The present invention has been made in view of the above background, and an object of the present invention is to form a smooth image in which the above-mentioned roughness is not conspicuous, and to further improve development conditions and the like as compared with the case where a multi-value process is used. An object of the present invention is to provide an image forming apparatus capable of suppressing a change in image quality due to image formation.

[0009]

In order to achieve the above object, the invention according to claim 1 is directed to an image bearing member and a density per area of a toner-adhered pixel for adhering toner among pixels constituting an image. Image processing means for processing image data of an image to be formed so as to express a gradation; and electrostatically controlling an image comprising the pixels on the image carrier based on the image data processed by the image processing means.

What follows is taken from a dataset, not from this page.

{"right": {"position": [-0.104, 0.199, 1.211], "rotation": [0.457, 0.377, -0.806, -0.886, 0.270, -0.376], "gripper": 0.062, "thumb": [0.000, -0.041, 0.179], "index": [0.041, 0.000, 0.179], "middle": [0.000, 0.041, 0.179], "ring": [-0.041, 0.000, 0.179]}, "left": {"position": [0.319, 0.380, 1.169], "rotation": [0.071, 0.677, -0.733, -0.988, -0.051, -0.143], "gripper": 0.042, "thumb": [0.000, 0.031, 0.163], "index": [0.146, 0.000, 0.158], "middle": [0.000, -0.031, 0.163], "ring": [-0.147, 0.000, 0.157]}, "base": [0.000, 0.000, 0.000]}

A latent image forming unit that forms a latent image, a developing unit that visualizes the electrostatic latent image of the image to form a toner image, and a transfer unit that transfers the toner image on the image carrier to a transfer material In the image forming apparatus,
The diameter of a pre-transfer pixel image, which is a toner image of one pixel on the image carrier, is 20 μm or more and 50 μm or less, and the transfer image of the pre-transfer pixel image on the transfer material is used as the transfer unit. The post-transfer pixel image is formed by a transfer so that the post-transfer pixel image is composed of a nucleus portion formed with the same diameter as the pre-transfer pixel image and a scattered portion around which toner adheres as if scattered. The present invention is characterized in that a material that generates a scattered portion is used.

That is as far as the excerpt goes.